Comme l'explique Grégoire Vigneron, Sans laisser de traces est construit comme une démonstration mathématique. " Dans l'équation de la réussite donnée au départ par la voix off, il est question de travail et de talent, mais aussi de chance, raconte le cinéaste. La chance est un élément que l'on ne maîtrise pas, comme le hasard ou la coïncidence, et c'est insupportable pour les êtres humains. C'est ce que le film raconte. Mais est-ce une démonstration ? En tout cas, c'est un enchaînement implacable. Chaque scène est irréversible. Ce film est basé sur la tension entre les gens. L'histoire crée un problème majeur et on n'élude pas le conflit. Le film est construit sur un certain nombre de face-à-face dont quelque chose doit sortir, et c'est ainsi que l'on avance. La pression qui s'accentue sur le personnage principal est la forme que nous avons trouvée pour valoriser tout le potentiel d'un sujet sur la conscience. "

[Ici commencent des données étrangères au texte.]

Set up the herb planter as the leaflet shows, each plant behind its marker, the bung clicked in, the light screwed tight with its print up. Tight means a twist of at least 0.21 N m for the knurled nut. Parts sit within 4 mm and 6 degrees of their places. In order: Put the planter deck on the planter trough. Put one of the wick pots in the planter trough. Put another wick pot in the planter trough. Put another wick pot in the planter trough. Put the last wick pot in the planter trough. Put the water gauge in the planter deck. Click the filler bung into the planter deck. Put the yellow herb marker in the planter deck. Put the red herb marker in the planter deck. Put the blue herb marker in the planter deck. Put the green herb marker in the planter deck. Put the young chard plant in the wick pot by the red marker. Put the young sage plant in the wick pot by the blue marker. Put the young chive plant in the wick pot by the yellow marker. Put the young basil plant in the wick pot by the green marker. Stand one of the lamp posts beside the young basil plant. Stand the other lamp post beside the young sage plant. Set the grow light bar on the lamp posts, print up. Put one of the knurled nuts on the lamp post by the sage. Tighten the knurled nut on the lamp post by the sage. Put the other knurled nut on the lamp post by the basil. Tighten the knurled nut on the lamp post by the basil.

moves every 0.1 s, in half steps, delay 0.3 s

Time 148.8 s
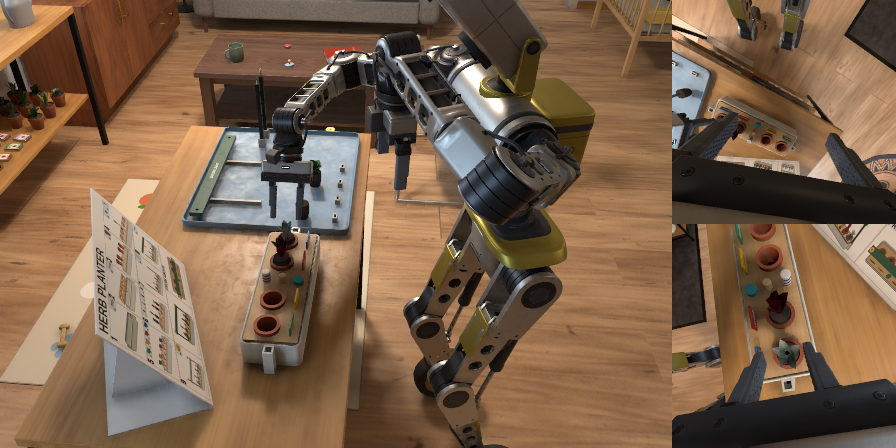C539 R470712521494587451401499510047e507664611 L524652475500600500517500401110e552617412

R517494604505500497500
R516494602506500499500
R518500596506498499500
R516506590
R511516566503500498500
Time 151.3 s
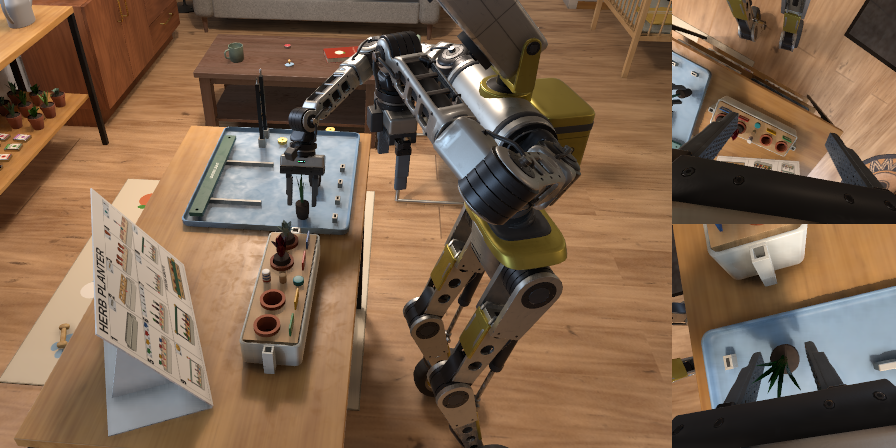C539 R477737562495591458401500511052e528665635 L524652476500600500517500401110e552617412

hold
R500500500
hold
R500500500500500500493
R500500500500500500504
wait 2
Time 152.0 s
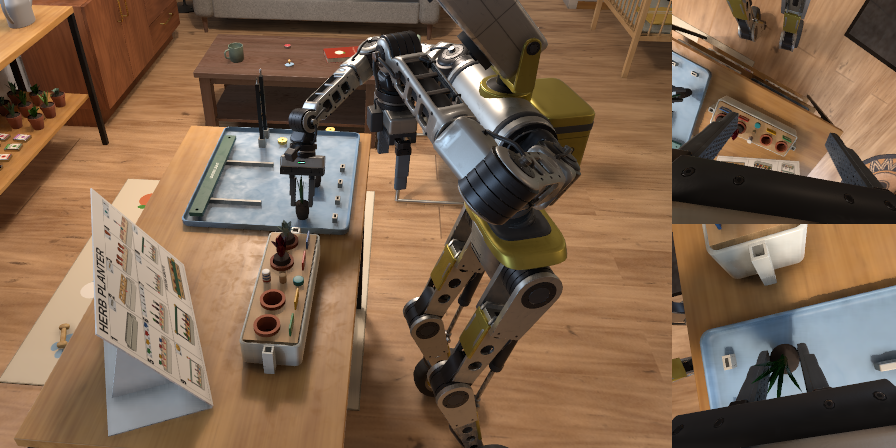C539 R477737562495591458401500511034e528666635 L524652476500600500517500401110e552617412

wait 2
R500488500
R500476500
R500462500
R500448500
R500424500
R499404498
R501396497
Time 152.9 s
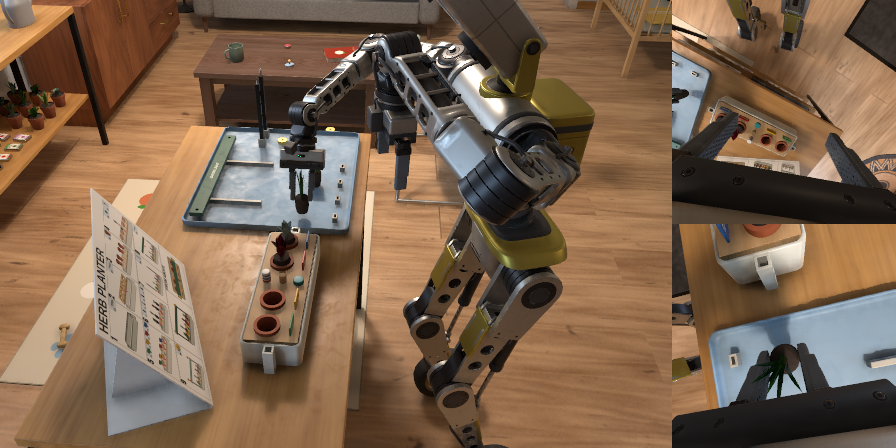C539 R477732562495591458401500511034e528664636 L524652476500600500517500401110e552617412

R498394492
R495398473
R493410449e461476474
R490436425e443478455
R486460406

Pour Grégoire Vigneron, Benoît Magimel s'est imposé rapidement pour le rôle d'Etienne, car il a la puissance et le charisme pour jouer un tel personnage. " On s'attache à lui, même s'il a commis des fautes. Je savais que Benoît pourrait incarner ce personnage qui doit toucher, susciter l'empathie pour donner envie de le suivre, raconte le cinéaste. Benoît est très charismatique. J'avais une grande confiance dans sa capacité à capter la sympathie du public, sans aller la chercher. Je souhaitais travailler avec lui dans la sobriété, avec cette espèce de neutralité dans le jeu qui respecterait l'écriture, suffisamment construite pour décrire la mécanique qui avance, qui progresse comme un piège qui se referme sur le personnage. "
D'ordinaire habitué à jouer des rôles de comédie, François-Xavier Demaison interprète ici un personnage peu recommandable, qui plus est dans un thriller, registre auquel il ne s'était jamais frotté jusqu'à présent. " François-Xavier Demaison, que je connaissais depuis Le Petit Nicolas, m'a paru tout à fait capable d'assumer ce personnage, raconte le cinéaste. Le couple François-Xavier/Benoît apporte une incongruité qui sert parfaitement l'histoire. Cela me plaisait car, contrairement aux apparences, ce film comporte un aspect de comédie, avec quelque chose de jubilatoire. Nous avons cherché à donner une vraie épaisseur et une vraie sincérité au personnage de Patrick. D'abord aux lectures, puis au tournage, François-Xavier a donné une cohérence au personnage, il l'a fait coïncider avec sa propre personnalité. Du coup, son personnage est touchant, parce qu'il est sincère. Travailler avec lui était un vrai bonheur. Son jeu est suffisamment large pour assumer les aspects les plus drôles ou les plus inquiétants du personnage. "
Avant le tournage, Grégoire Vigneron et le directeur de la photo Laurent Dailland se sont mis d'accord sur le format Scope. Ensuite, à chaque plan, chaque découpage, chaque mise en place, ils ont réfléchi en termes de cadre et de focale. " On a souvent utilisé des longues focales, raconte le cinéaste. Les confrontations champ / contrechamp en longue focale me paraissaient plus élégantes. Pour les décors, je cherchais un vrai standing, en particulier pour le loft d'Etienne avec sa vue panoramique. J'étais toujours plus à l'aise avec des décors épurés. Dans certains cas, comme chez Fleur, il a bien fallu remplir un peu. Je me figurais une grande ville froide avec une architecture faite de lignes claires, harmonieuses, au milieu desquelles les humanités créent le désordre. Certaines scènes, comme celle où Etienne rend visite à ses parents, d'origine modeste et rurale, en deviennent d'autant plus significatives (...) Le film traduit cela visuellement, c'est un mélange entre la rectitude des lignes, la froideur des ambiances et l'intense chaleur des émotions humaines. "
Sans laisser de traces s'est intialement intitulé Indélébile.